21. India, as we all know, already wastes far too high a proportion of her resources in the needless accumulation of the precious metals. The Government ought not to encourage in the slightest degree this ingrained fondness for handling hard gold. By the elimination of both precious metals, to the utmost extent that public opinion will permit, from amongst the hoards and the circulation of the country, they ought to counteract an uncivilised and wasteful habit.

It is interesting to reflect that India’s love of the precious metals, ruinous though it has been to her own economic development, has flourished in the past to the great advantage of Western nations. Every one knows Jevons’s description of India as the sink of the precious metals, always ready to absorb the redundant bullion of the West and to save Europe from the more violent disturbances to her price level. In very recent years, while the South African mines have been reaching the zenith of their production, she has been fulfilling to perfection her rôle of sink. Prices have been rising, as it is, much faster than is healthy and in a way very disadvantageous to such a creditor nation as Great Britain, to whom large sums fixed in terms of gold are annually due. It is reasonable to think that without the assistance of the Indian demand, they would have risen still faster. From its very short period point of view the City is sometimes cross when this Indian demand shows itself in an inconvenient week; but if we take a longer view the Indian demand is, at a time of plentiful gold supply like the present, a true friend to the City and an enemy of inflation.
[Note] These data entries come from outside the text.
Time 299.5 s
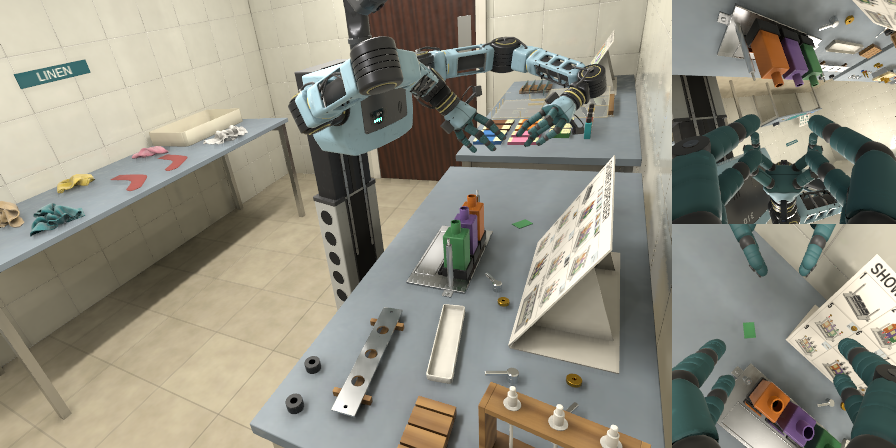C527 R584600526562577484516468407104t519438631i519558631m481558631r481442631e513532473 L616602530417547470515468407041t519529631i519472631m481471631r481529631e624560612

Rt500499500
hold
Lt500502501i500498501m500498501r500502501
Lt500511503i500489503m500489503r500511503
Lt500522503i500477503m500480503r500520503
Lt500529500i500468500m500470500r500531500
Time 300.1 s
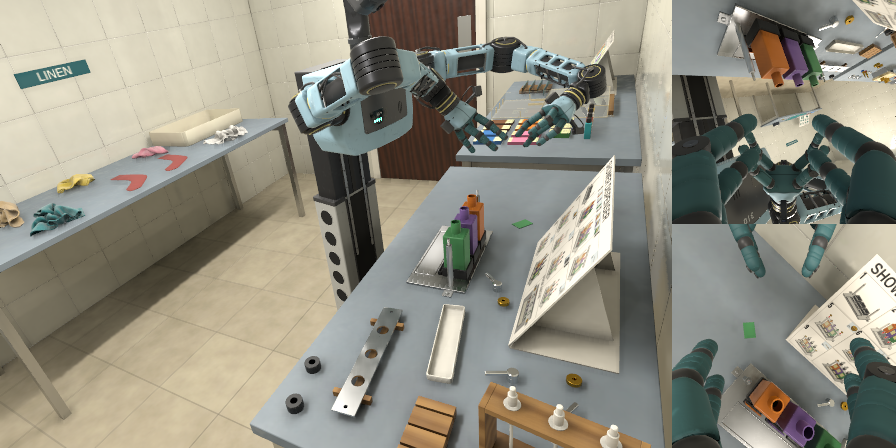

On the other hand, if a time comes when Indians learn to leave off their unfertile habits and to divert their hoards into the channels of productive industry and to the enrichment of their fields, they will have the money markets of the world at their mercy. A surfeit of gold can do at least as much damage as a shortage. During the past sixty years India is supposed to have absorbed, in addition to her previous accumulations, more than £300,000,000 of gold (apart from enormous quantities of silver). We may presume that, if India ceases to demand fresh gold and begins to disgorge some part of her huge stock, she will do so gradually. Yet if the change comes at a time of big new production, she may involve the world, nevertheless, in a very great inflation of gold prices.

If, however, India is thus to turn the tables on the West, she must not delay too long. The time may not be far distant when Europe, having perfected her mechanism of exchange on the basis of a gold standard, will find it possible to regulate her standard of value on a more rational and stable basis. It is not likely that we shall leave permanently the most intimate adjustments of our economic organism at the mercy of a lucky prospector, a new chemical process, or a change of ideas in Asia.